The most obvious to me would be:

  1. If we think your entry might be unused we send you an email and ask if you still need it.
  2. If we get no reply we try to find a different contact using the organization website.
  3. If no contact can be established and we cannot find any evidence of subdomain use we remove the entry.
dnsguru commented 2 months ago

might be worth looking at if there is something within the CENTR 'Signs of Life' project https://github.com/CENTRprojects/Signs-of-life that could be elements put towards 'debris removals'

simon-friedberger commented 2 months ago

This brings up a little concern: some domain owners might not be notified about these changes, especially if their contact information is outdated, leading to unintended removals that could impact user security.

I totally agree with this, that is why we added the following section to the PR template

The submitter acknowledges that it is their responsibility to maintain the domains within their section. This includes removing names which are no longer used, retaining the _psl DNS entry, responding to e-mails to the supplied address. Failure to maintain entries may result in removal of individual entries or the entire section.

And in comments:

<!- Submitter will maintain domains in good standing or may lose section.

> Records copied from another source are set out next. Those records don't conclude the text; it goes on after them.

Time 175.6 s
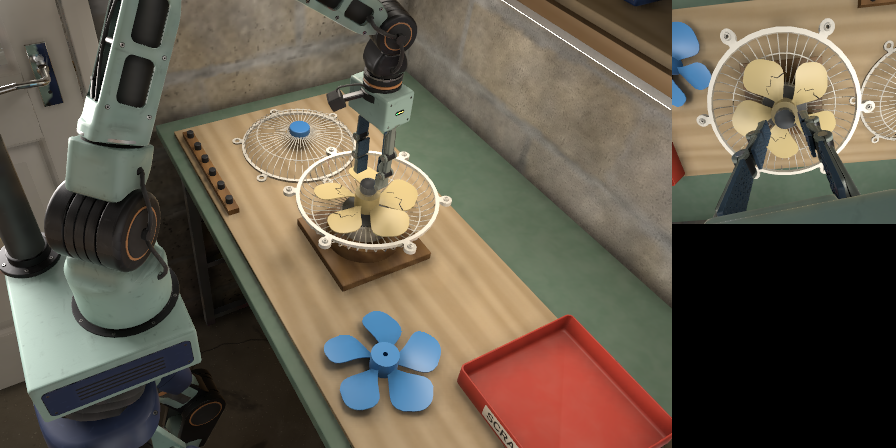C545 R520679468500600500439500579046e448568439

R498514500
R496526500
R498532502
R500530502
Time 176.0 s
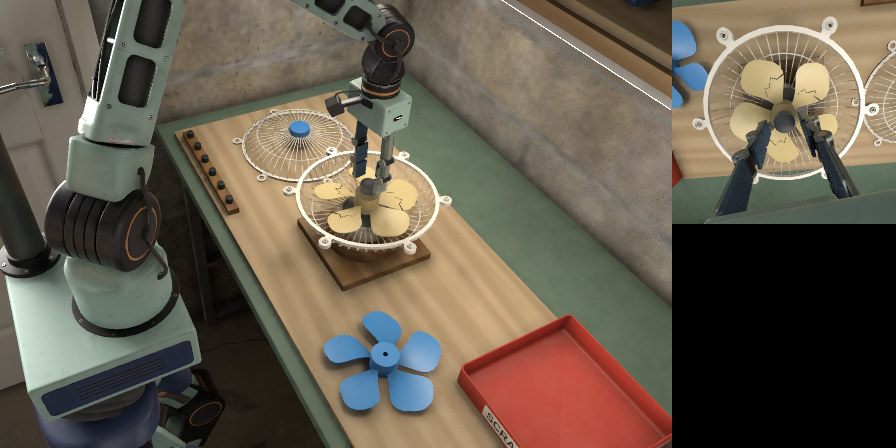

The ongoing trust of the PSL requires it to be free of outdated or problematic entries. In making this pull request, there is a commitment by the submitter that they are going to review and maintain their relevant section. By submitting an entry, the requestor acknowledges that their entry and section may be removed if the domain does not maintain the respective _PSL entries in DNS, any domain(s) within their section fail to resolve in DNS, the domain does not get renewed, expires or is otherwise unreachable. Submitter further identifies that it is their responsibility to review their submitted section within the PSL, submitting updates or removals as their domain(s) may change over time. It is also the responsibility of the submitter to provide (and keep up to date) a reachable email address within the section, and to maintain that address as it may change over time, so that they receive notices. -->

I also agree that we should not remove domains which still have a working _psl entry.

I am trying to be cautious about removing old entries but thank you for the concrete examples of reasons why we might not be able to test the usability of a domain!